A/N: With this, the last chapter has been reached. Thanks to anyone who enjoyed this story, and who dropped me a message to let me know! (Thanks, Rachel :)) You will find (hopefully understandable, accurate) definitions of the chapter titles below this chapter. Also, here the (previously announced) slight deviation from canon plot is taking place, though you will see it changes little of the outcome.


vi. Fractality

("Do you always get what you want?" –"Depends on whether I really want it or not."

She had laughed. "Heavens, you are a spoilt kid."

Actually, it had taken a lot more to convince her, but the end was worth the wait.)

The birds were singing outside.

Minato was a trained shinobi, used to rising with the sun, so his mind was clear almost instantly. His internal clock, though, told him he still had some time, so he relaxed and kept his eyes closed. These days, his work hours were long and exhausting. That in itself was not the problem. He could deal with work and council meetings, desk time and lunch breaks barely long enough to swallow some soldier pills. Had he fallen asleep on the field bed in his office again? If so, the small, creaking thing had turned surprisingly comfortable suddenly. Kakashi probably would come to wake him soon, with the newest reports and that face that, to the world, seemed to hold no expression but for Minato spelled out his failure in capital letters every day. Obito had died at the Kannabi bridge. Neither Kakashi nor Rin had ever been the same again. But who was he to judge, he thought, feeling the thorn of agony twist inside him. None of them would ever be the same. They had lost Obito and so many others in this war. And despite everything there had been happy moments, because he'd had his team – his kids – and because Kushina had loved him back, and had agreed to marry him, and had become pregnant. And then she had died giving birth to Naruto, and the kyuubi had gone on a rampage, and Minato had been forced to seal the ninetails into his newborn son.

And at the end of the gruesome day Kushina was dead.

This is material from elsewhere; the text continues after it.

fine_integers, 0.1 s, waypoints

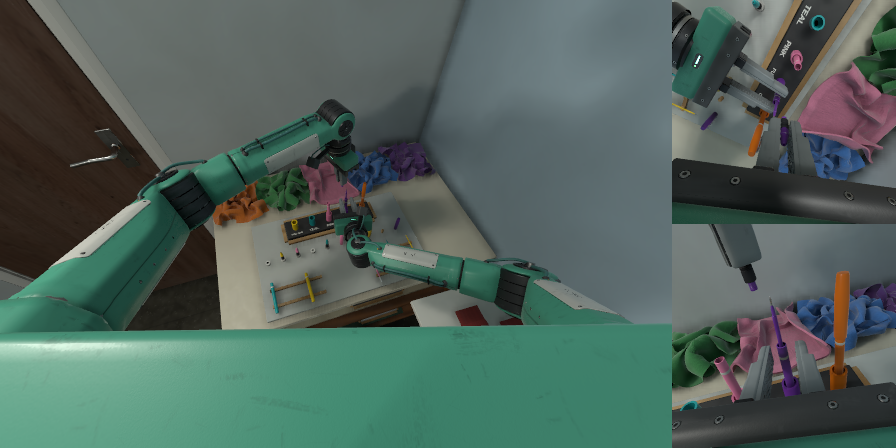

He had known her for eight years before he had fallen in love with her. He had loved her for more than three years before she had died. Such a short time, compared to his entire life, so how could it be that nothing seemed to be worth anything with her gone? Oh, Minato still cared for his village, and for his team. And for his son. And still. Kushina was gone and nothing he did could change that. Nothing he ever did would ever bring her back.

He was on his own.

The wind was rustling the leaves of the trees. Soon, Naruto would wake and demand his breakfast, the four-month old baby had lungs like his mother. Minato ought to enjoy the peace as long as it lasted, he knew. Sighing, he buried his head in his pillow, slowly gathering the strength for another day with a toddler, two heart-broken children, a war and a village that had to survive at all costs. He would get through the day because he was strong, because he was the Fourth Fire Shadow, Konoha's Yellow Flash, and-

And because Kushina would have wanted it.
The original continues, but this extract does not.